The regulatory organisation which said pharmacists do not have saving culture, also warned that severe punishments and sanctions, including a minimum of five years imprisonment and N10 million fine awaits any pharmacist who indulges in professional misconducts and other sharp practices when the new amended law takes effect.
“I expect them to be able to plan and look ahead, you are not supposed to consume everything you have, but to save. If you don’t have a saving culture, by the time you are supposed to be relaxing, you will still looking for what to eat,” the Registrar/Chief Executive of PCN, Nurudeen Elijah Mohammed, said.
He made these revelations in an interview during the inauguration of Abuja Pharmacists Elders Forum led by Alhaji Abdulrahman Momodu.

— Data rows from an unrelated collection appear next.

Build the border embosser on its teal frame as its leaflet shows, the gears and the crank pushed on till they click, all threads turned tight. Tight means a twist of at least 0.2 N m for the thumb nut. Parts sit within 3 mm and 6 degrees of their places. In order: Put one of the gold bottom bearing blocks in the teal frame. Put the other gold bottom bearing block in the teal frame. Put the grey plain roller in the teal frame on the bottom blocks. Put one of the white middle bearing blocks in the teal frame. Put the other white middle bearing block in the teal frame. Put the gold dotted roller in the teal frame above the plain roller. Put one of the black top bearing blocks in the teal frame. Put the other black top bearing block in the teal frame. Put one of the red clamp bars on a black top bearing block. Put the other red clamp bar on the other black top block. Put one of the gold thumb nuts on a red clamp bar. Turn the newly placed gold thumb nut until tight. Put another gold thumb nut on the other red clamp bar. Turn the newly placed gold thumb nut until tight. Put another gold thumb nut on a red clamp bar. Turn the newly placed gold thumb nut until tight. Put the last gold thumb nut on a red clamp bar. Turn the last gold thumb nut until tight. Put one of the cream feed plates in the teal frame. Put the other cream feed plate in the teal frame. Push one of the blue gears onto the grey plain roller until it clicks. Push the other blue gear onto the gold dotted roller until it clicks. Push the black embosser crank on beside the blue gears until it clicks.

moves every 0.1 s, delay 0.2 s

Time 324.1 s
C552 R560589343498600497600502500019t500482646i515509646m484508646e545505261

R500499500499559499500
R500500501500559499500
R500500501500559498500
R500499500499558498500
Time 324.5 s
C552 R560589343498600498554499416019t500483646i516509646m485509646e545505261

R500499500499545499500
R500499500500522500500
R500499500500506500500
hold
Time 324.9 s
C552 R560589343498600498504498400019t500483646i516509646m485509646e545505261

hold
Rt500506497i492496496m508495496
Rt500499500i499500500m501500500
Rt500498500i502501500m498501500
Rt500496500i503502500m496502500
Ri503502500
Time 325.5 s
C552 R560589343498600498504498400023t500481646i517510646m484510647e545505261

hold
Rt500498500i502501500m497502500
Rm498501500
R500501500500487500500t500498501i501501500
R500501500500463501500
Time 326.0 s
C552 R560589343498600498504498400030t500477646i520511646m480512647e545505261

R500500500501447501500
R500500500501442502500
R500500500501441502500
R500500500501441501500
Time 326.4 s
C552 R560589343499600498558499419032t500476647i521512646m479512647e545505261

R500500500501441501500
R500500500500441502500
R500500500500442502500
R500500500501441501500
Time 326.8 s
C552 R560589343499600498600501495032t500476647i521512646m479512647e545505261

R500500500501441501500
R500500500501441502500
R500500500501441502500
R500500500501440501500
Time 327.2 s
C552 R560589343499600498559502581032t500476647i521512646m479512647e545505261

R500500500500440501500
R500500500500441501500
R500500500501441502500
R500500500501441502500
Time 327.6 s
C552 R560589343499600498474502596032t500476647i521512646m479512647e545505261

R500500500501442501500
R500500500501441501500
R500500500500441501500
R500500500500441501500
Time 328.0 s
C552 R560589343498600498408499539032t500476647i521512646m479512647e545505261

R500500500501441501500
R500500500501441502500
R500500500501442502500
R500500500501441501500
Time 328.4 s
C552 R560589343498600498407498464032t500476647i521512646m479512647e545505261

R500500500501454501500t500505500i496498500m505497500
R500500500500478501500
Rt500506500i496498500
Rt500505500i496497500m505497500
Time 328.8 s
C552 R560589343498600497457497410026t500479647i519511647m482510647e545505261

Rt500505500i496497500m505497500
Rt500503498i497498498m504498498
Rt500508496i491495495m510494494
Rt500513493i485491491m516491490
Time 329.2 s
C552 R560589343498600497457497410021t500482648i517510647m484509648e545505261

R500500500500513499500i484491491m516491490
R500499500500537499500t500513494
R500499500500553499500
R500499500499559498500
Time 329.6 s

Mohammed said: “The major challenge facing Nigerian pharmacists is economic challenge, health challenge and social challenges and these are the basic challenges they normally come across. The reason there is that most of them don’t have retirement and succession plans. For those of them who are in business, they lack the succession plan and because they don’t plan very, well the end becomes a disaster.
“But sometimes, it may not be their fault; the economic environment and political environment could be a major challenge to them, because I remember a colleague who was based in Maiduguri. The policies of government, practicing environment and the regulatory policy could also affect them. It is a cocktail of problems.”
According to Mohammed, although there are no clear-cut statistics, his over 30 years of practice have confirmed that pharmacists don't have saving culture.
“Majority of them don’t have succession plan because the average African man really do not have succession plan. It is either because their children are not in the same practice or they don’t have full confidence on those who are working with them. They therefore believe that the business is not going to continue,” he emphasised.
To address the situation, the PCN Chief Executive, stressed that the regulatory agency was putting in place and encouraging Nigerians to come together and have what he described as “Chain Pharmacy.”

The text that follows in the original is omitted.